James Crawford’s Theory of Second Language Acquisition

We conclude our look at some of the most prominent voices in the second language learning community with James Crawford, who has long been an activist for more effective bilingual education policies. A former editor of the online magazine, Education Week, Crawford has written numerous essays and books discussing language policy in schools, advocating for sensible language-learning legislation, pushing for reforms of education legislation particularly with respect to the current No Child Left Behind mandates in place, and exposing the bigotry and ignorance behind “English Only” movements that seek to tamp down progress in the implementation of bilingual education programs in American schools.

Crawford has tackled many subjects around the diversity of language, but his most passionate seems to be the issue of promoting greater acceptance of incorporating bilingual education in U.S. schools. He has written extensively against making English the prevalent language in education and debunks many popular myths and theories that fuel “English Only” sentiment around the country.

Crawford has written in support of Krashen’s and Cummins’ theories, in that the exposure to a new language doesn’t lie within the repetition, but from the quality of the exposure, or input, that the learner is receiving. He advocates in support of immersion within that language for more successful acquisition.

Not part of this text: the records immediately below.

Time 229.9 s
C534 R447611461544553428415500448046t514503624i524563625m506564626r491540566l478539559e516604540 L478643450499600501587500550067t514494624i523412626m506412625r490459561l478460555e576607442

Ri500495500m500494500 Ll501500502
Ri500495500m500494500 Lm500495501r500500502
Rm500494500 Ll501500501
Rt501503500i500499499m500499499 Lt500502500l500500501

But he also points out the shortcomings with policies such as No Child Left Behind in that the law doesn’t adequately address all of the challenges that second-language learners face with respect to setting goals for academic excellence that are too difficult to achieve because schools are ill-equipped to help these students reach the prescribed accomplishments. He feels that the mandates in place under the law are too “one size fits all”. While they may prove effective to native language students, they don’t take into account the difficulties second language learners face in not just understanding English, but succeeding with their studies in other topics and subjects. Crawford has argued that second language learners need particular assessments that are more in tune with their needs, but they are woefully under-served in this regard. They need unique instructional programs, alternative teaching models, comprehensive diagnosis and monitoring procedures in place to determine proper proficiency levels in a bid for greater accountability for their academic success. For these children, social and economic development could become greatly stunted and, as a result, they will fall behind in the American experience as adults.